FA Analysis by Capillary Gas Chromatography by Method 1

Total lipids in fish feed were determined by the ISO standard method [20]. Lipids were extracted from the fish feed with petroleum ether (boiling point ranged from 40 to 60 °C) after acid hydrolysis of the sample with hydrochloric acid. Total lipids in fish for determination of FA were first extracted with a mixture of n-hexane and iso-propanol (60,40, v/v) by accelerated solvent extraction at 100 °C, under nitrogen at 10.3 MPa (ASE 200, Dionex, Sunnyvale, CA, USA). The extracts were collected, and the solvent was removed under a stream of nitrogen (Dionex Solvent evaporator 500, Sunnyvale, CA, USA), at 50 °C, until dryness. Fatty acid methyl esters (FAMEs) were prepared by dissolving lipid extract with tert-butyl methyl ether. Transesterification was performed by using 0.25 M trimethylsulfonium hydroxide (TMSH) in methanol [47]. FAMEs were determined by capillary gas chromatography on GC Shimadzu 2010 (Kyoto, Japan) equipped with a flame ionization detector and capillary HP-88 column (100 m × 0.25 mm × 0.20 μm, J&W Scientific, USA). The column temperature was programed as follows: initial temperature of 125 °C, rate of 10 °C/min to 175 °C, hold for 10 min, and rate of 5 °C/min to 210 °C, hold for 5 min, and rate of 2 °C/min to a final temperature of 230 °C. Total analysis time was 50.5 min.
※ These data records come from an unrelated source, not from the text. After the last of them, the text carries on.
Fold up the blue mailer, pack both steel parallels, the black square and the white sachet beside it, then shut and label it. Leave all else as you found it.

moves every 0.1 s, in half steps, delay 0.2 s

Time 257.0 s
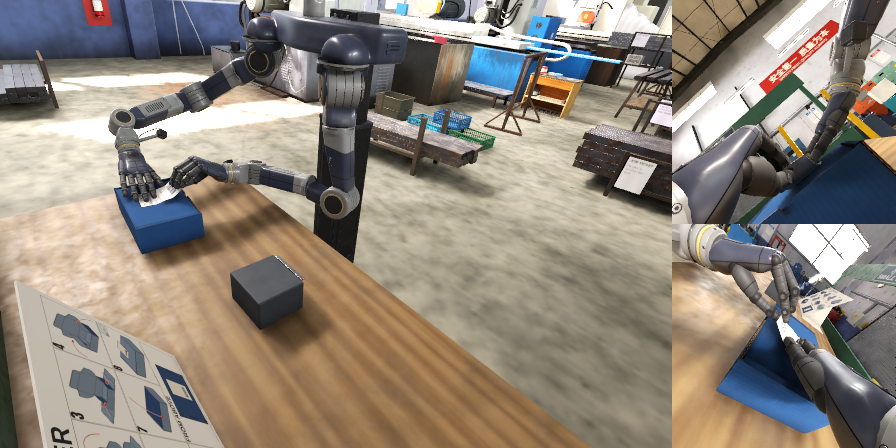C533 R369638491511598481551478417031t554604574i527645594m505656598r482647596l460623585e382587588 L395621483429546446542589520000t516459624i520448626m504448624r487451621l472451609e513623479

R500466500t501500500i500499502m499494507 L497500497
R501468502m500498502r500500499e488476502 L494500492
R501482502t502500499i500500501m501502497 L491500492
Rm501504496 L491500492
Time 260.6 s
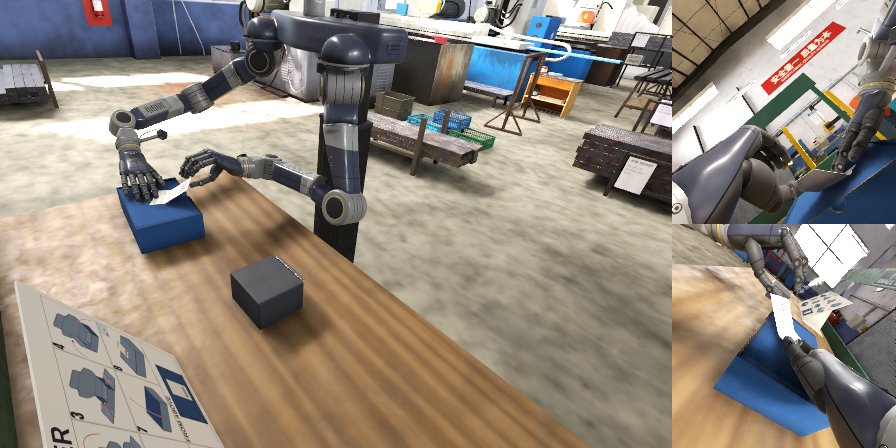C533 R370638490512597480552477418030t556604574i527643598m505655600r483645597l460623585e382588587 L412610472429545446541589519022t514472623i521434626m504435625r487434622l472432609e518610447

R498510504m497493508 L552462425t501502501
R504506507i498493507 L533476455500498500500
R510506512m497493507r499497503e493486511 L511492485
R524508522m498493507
The injector and detector temperatures were 250 °C and 280 °C, respectively. The carrier gas was nitrogen at a flow rate of 1.33 mL/min. Injected volume was 1 μL, and injector split ratio was 1:50. Nitrogen was used as the make-up gas at a flow rate of 30 mL/min; detector gases were hydrogen and synthetic air at a rate of 40 mL/min and 400 mL/min, respectively.
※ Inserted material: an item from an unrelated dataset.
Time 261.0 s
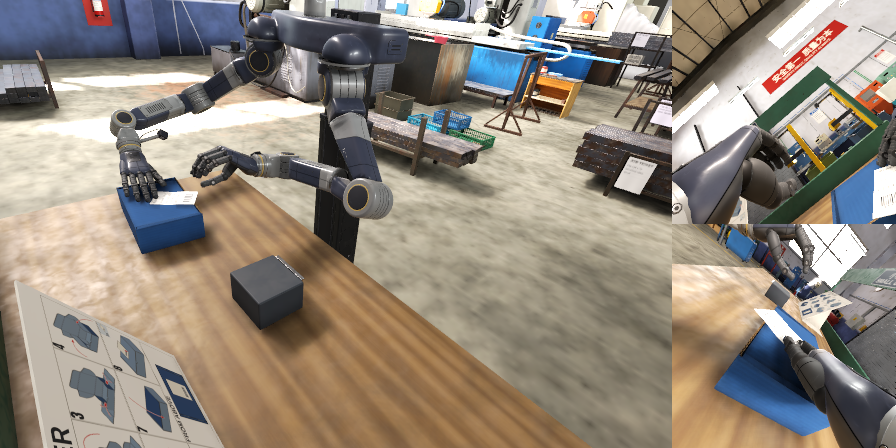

The individual FAs were identified using the 37 Component FAME mix standard (Supelco, Bellefonte, USA). The response factors were calculated by the ratios between the peak area of the individual FAME and that of internal standard (heneicosanoic acid methyl ester). Coefficients of variation calculated for seven injections were lower than 5%. The relative quantities were expressed as the weight percentage of the total FAs.

Quality Control

Reliability and accuracy of the analytical method for the detection of the FAs were ensured by the use of the NIST 3275-2 certified reference material (omega-3 and omega-6 FAs in fish oil, NIST, Gaithersburg, USA) (Table 1).

Table 1.

Amounts of fatty acids (mg/g) in certified reference material NIST 3275-2 as stated by manufacturer and quantified by method 1

Fatty acidsNIST 3275-2 reported by manufacturerQuantified by method 1aRecovery
C14:03.45 ± 0.403.43 ± 0.0699.4
C16:08.01 ± 0.447.94 ± 0.2199.1
C16:15.83 ± 0.455.81 ± 0.1599.7
C18:012.94 ± 0.6212.85 ± 0.3699.3
C18:122.10 ± 1.6021.99 ± 0.3699.5
C18:23.00 ± 0.422.97 ± 0.1699.1
C18:31.42 ± 0.12ND
C20:5394 ± 17424 ± 10107.6
C22:567.6 ± 2.367.1 ± 2.099.3
C22:6187 ± 8189 ± 6101.1

ND, not detected.

Extraction of lipids.

FA Analysis by Capillary Gas Chromatography by Method 2

Total lipids in fish feed were determined by the application of an organic solvent (AOAC) standard method [21]. Lipids were extracted with petroleum ether (boiling point ranged from 40 to 60 °C) after acid hydrolysis of the sample with hydrochloric acid. The FA composition of the samples was determined by gas chromatography. The method used was in situ transesterification [48] as modified by Polak et al. [29]. Briefly, after adding 3 mL of 0.5 M NaOH in methanol and 0.3 mL of methylene chloride to homogenized sample, in situ transesterification was performed by heating sample at 90 °C for 40 min and continued heating after adding 14% BF3 in methanol. The FAMEs were extracted into hexane after cooling and determined by capillary gas chromatography on GC Agilent Technologies 6890 with a flame ionization detector and HP-88 capillary column (100 m × 0.25 mm × 0.20 μm, Agilent Technologies). Separation and detection were performed under the following temperature conditions: 150 °C, hold for 10 min, rate of 1.5 °C/min to 180 °C, hold for 40 min, and rate of 3 °C/min to a final temperature of 240 °C. Total analysis time was 95 min. The injector and detector temperatures were 250 °C and 280 °C, respectively. The carrier gas was helium at a flow rate of 2.3 mL/min. Injected volume was 1 μL, and injector split ratio was 1:30. Nitrogen was used as the make-up gas at a flow rate of 45 mL/min; detector gases were hydrogen and synthetic air (21% O2) at a rate of 40 mL/min and 450 mL/min, respectively.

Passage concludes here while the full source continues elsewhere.